Computational analysis identifies six deleterious nsSNPs in p47ING1a's PHD domain, disrupting tumor-suppressor function

The p47ING1a isoform of the ING1 gene functions as a crucial tumor suppressor, primarily by regulating cellular senescence through Rb-dependent pathways. Its activity hinges on a specialized plant homeodomain (PHD) zinc-finger, which specifically recognizes the H3K4me3 histone mark, a key epigenetic signal. Despite its critical role, the full spectrum of mutations in p47ING1a and the functional consequences of nonsynonymous single-nucleotide polymorphisms (nsSNPs) within its PHD domain remain largely uncharacterized. Understanding these variants is vital for clarifying their potential impact on ING1's tumor-suppressor activity and its implications for cancer development.

Researchers retrieved a total of 347 missense nsSNPs for the p47ING1a isoform from the NCBI dbSNP database. These variants were initially screened using 12 distinct sequence-based computational tools to predict deleteriousness. Variants consistently predicted as deleterious underwent further evaluation through I-Mutant stability analysis and ConSurf evolutionary conservation profiling. Three-dimensional structural modeling was performed using AlphaFold3, subsequently refined via GalaxyRefine, and validated using ERRAT, PROCHECK, and TM-align.

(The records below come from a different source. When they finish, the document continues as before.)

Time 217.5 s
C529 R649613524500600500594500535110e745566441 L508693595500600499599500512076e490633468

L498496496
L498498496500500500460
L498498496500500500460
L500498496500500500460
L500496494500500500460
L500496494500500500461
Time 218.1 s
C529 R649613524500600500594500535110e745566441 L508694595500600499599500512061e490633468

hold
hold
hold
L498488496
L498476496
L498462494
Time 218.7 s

Mutation-induced structural and binding effects were assessed using Missense3D, mCSM, and BeAtMuSiC. Post-translational modification sites were predicted using NetPhos 3.1, GPS 3.0, BDM-PUB, and NetOGlyc 4.0. Protein-protein interaction networks were constructed with STRING and Gene MANIA, while pan-cancer expression was analyzed via UALCAN and the Human Protein Atlas.

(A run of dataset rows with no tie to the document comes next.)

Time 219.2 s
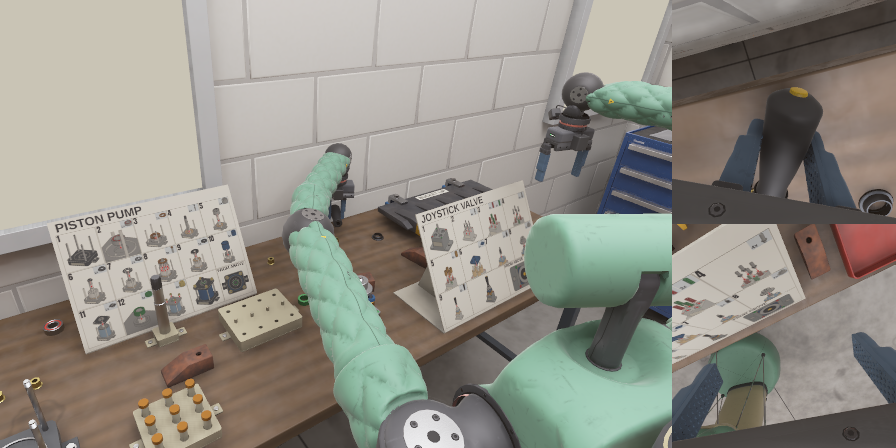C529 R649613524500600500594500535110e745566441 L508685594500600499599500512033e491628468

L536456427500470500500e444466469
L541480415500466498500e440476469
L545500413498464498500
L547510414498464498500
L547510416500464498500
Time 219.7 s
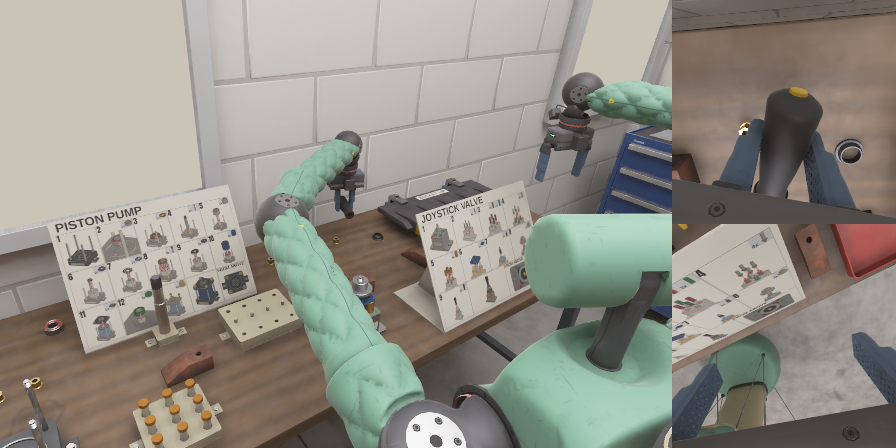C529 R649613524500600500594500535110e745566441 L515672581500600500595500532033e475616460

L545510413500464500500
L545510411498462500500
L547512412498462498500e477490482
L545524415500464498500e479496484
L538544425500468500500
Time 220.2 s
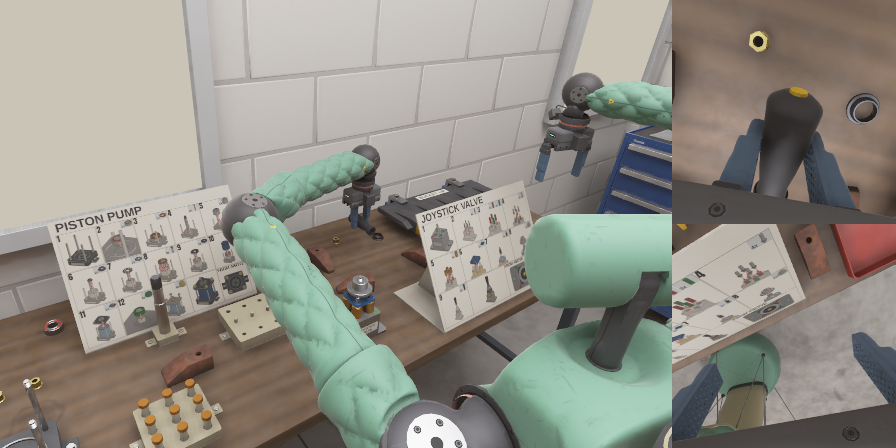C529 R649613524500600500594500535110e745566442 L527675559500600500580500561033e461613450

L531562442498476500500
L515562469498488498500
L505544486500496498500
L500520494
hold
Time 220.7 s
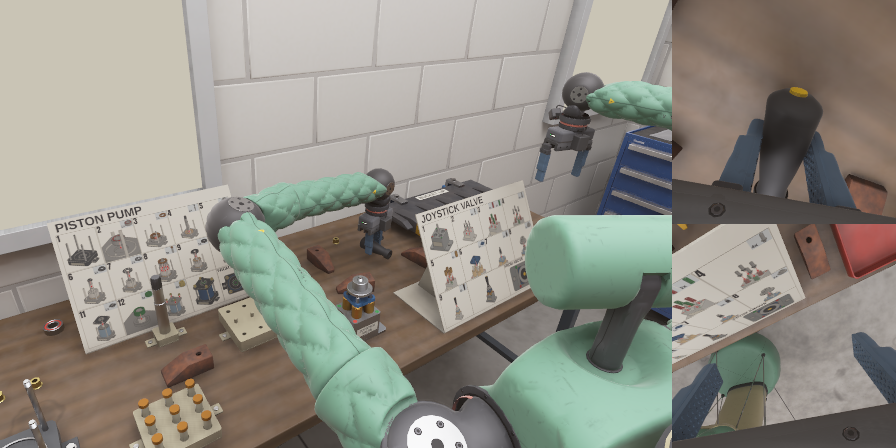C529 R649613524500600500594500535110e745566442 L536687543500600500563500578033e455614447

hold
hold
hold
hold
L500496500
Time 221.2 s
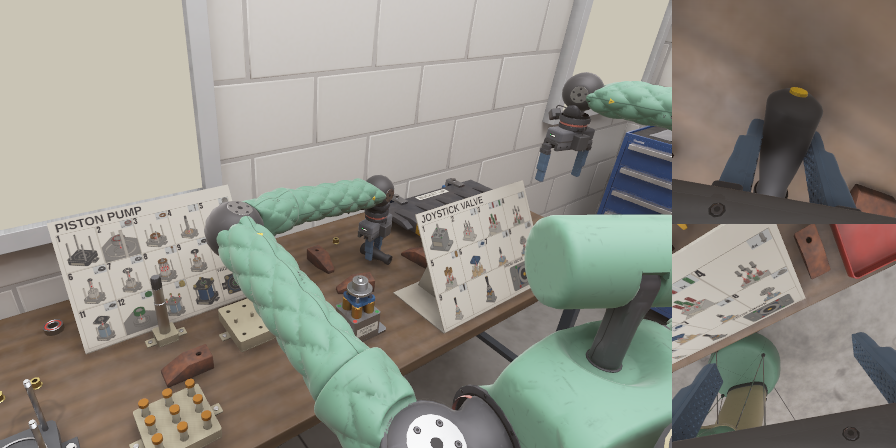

Twelve computational tools converged on six high-priority variants: C358S, C374G, W378G, F379V, S382L, and R400P. All six of these identified mutations were exclusively localized within the critical PHD zinc-finger domain, specifically spanning residues 353-402. Across multiple stability analyses, all six mutations were consistently predicted to destabilize the p47ING1a protein, suggesting a significant impact on its structural integrity. This destabilization is crucial because the PHD domain's stability is directly linked to its ability to bind H3K4me3. The study concluded that these nsSNPs are predicted to disrupt protein stability, impairing H3K4me3 binding, and consequently interfering with Sin3A/HDAC complex interactions. This disruption is a key mechanism by which ING1 exerts its tumor-suppressor function. > The six identified nsSNPs (C358S, C374G, W378G, F379V, S382L, R400P) were consistently predicted to destabilize the p47ING1a protein and disrupt its critical H3K4me3 binding and Sin3A/HDAC interactions.